By Patricia Negrón and Melanie June Grosvenor
Suffolk’s Poetry Center was almost filled to capacity Wednesday as poets Rebecca Kaiser Gibson and Gary Whited captured the attention of Suffolk students and faculty.
The audience leaned in to hear Gibson and Whited, who have both been published in the Salamander literary magazine based at Suffolk and have attended readings at Suffolk in the past.
“We have with us tonight two poets that have been very much a part of this community,” said Fred Marchant, Suffolk professor emeritus of English and director of the Poetry Center. “‘Community’ is one of those words that can so easily become a cliché, but to come out in the middle of the winter to a reading by another person, to park in Boston is something that deserves praise.”
Considering that Suffolk is located in the Boston Literary District, harboring a student literary community through events like this one is a great move.
Gibson read first, captivating the audience with the versatile sounds and rich language of her poems.
The words seemed to pop and fizzle as they burst out of her mouth, almost creating a chemical reaction with the room’s atmosphere as members of the audience internalized them.
She brought with her an opinel, a French knife used by peasants in the 1890s that requires a series of steps to unlock and open.
“The opinel itself has three parts,” Gibson said. “One is this wooden casing that is rigid and enclosing and sort of light, seeming to me to be solid, reliable but with limits.

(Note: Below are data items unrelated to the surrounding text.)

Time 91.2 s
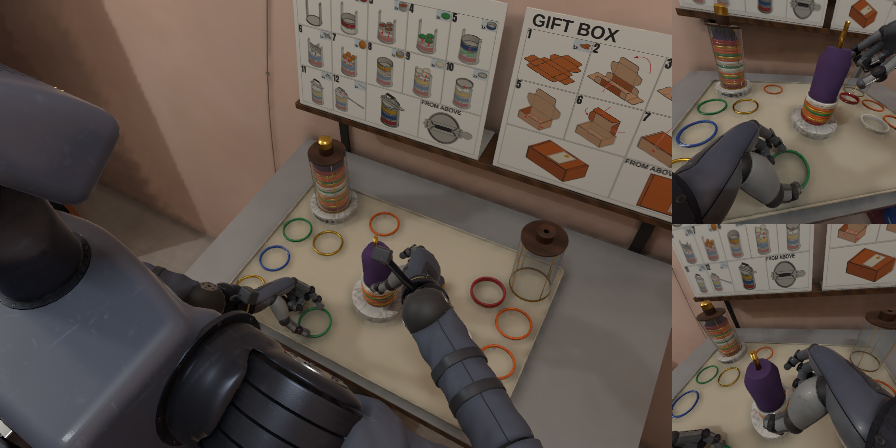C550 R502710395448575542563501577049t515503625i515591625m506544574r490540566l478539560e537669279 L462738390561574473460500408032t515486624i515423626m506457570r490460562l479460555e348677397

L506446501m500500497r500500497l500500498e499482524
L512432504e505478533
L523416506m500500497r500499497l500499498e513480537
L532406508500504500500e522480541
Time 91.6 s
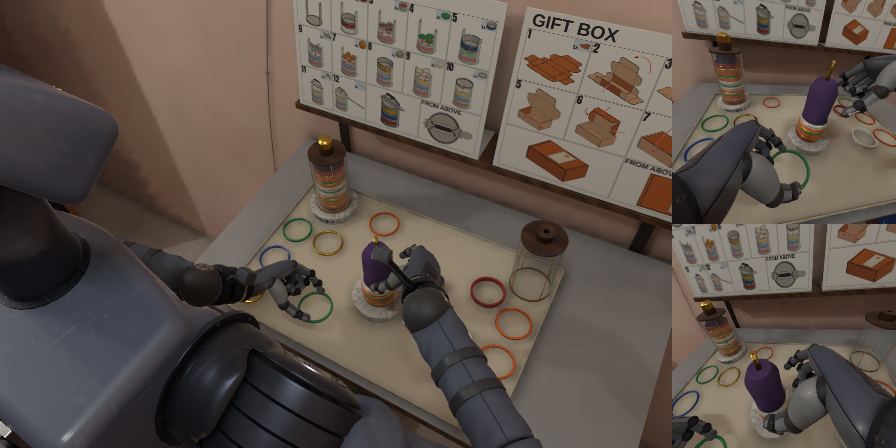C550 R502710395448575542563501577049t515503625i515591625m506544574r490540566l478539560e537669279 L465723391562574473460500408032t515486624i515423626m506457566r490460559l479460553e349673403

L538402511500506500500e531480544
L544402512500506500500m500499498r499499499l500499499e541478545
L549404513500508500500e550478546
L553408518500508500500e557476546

The other is the hinge, where things begin to sort of open up, and I began to look a little differently at the world, and I suppose that’s the center of the manuscript. And then, of course, it opens and does all those things that knives do.”

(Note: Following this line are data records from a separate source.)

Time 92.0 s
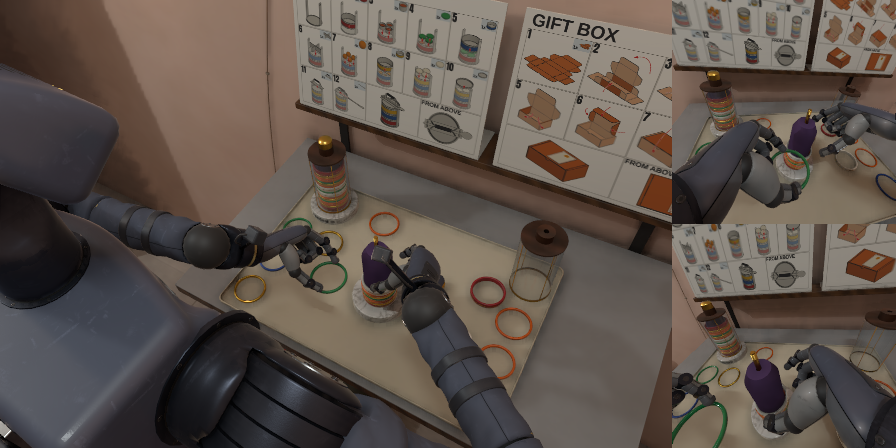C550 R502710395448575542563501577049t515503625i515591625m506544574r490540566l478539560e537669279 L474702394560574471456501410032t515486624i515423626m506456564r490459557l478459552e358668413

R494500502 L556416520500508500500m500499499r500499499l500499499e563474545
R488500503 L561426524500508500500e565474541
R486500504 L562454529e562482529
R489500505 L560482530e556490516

She used this piece of French history to explain why she chose “Opinel” as the title of her book and how the opinel was an integral theme of her story.
Some of her poems dealt with finding the magical in the mundane, which is why it was the perfect title.

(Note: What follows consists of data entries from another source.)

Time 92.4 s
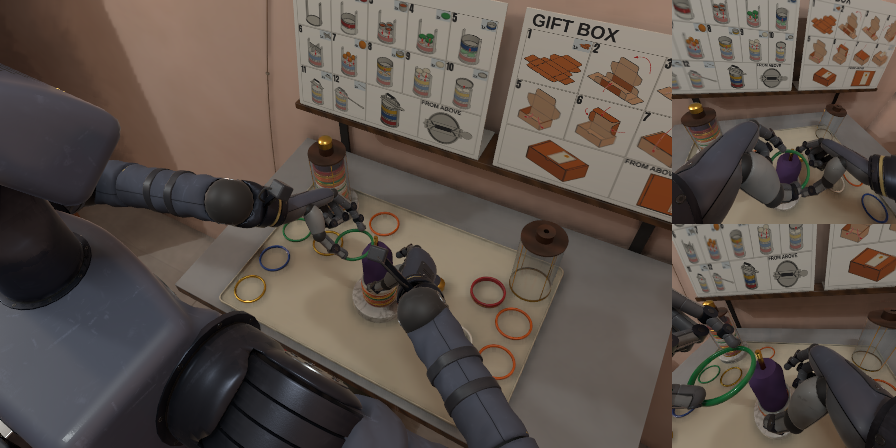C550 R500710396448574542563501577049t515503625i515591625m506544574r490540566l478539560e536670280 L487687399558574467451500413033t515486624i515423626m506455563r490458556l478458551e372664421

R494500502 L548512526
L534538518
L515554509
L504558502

Gibson’s poem “Opinel” says that artists also used the knife, meaning that art also comes from something as ordinary as a peasant knife.
Whited read poems from his book “Having Listened,” which all connected back to the theme of communication and listening.
As he read, the audience was transported to memories of the farm where he was raised in the plains of Montana. Most of his poems also touched upon the relationship between a father and son.
“So many of the poems are written in response to some experience of listening, some moment of listening,” Whited said. “In my current profession as a psychotherapist, listening is central. And as I look back on my years of teaching philosophy, I realize that listening was at the center of that enterprise: listening to students, listening to philosophical texts, and maybe, most importantly, listening to and within that context of the classroom, that dialogue.”
Listening was definitely the main theme of the night. Halfway through the reading, Whited said he was thankful that everyone present was listening intently.
Listening was a natural and inevitable reaction to the comfort provided by his poems.
The Poetry Center should consider partnering up with the BLD to help sponsor events off campus and to promote Suffolk readings on campus through the BLD website in order to truly be a pillar of the literary community.
The English department’s next events at the Poetry Center this semester include a fiction reading by new novelist Maggie Mitchell on Nov. 13 at 3 p.m. and a poetry reading featuring David Ferry, a Distinguished Visiting Scholar at Suffolk, on Nov. 18 at 7 p.m.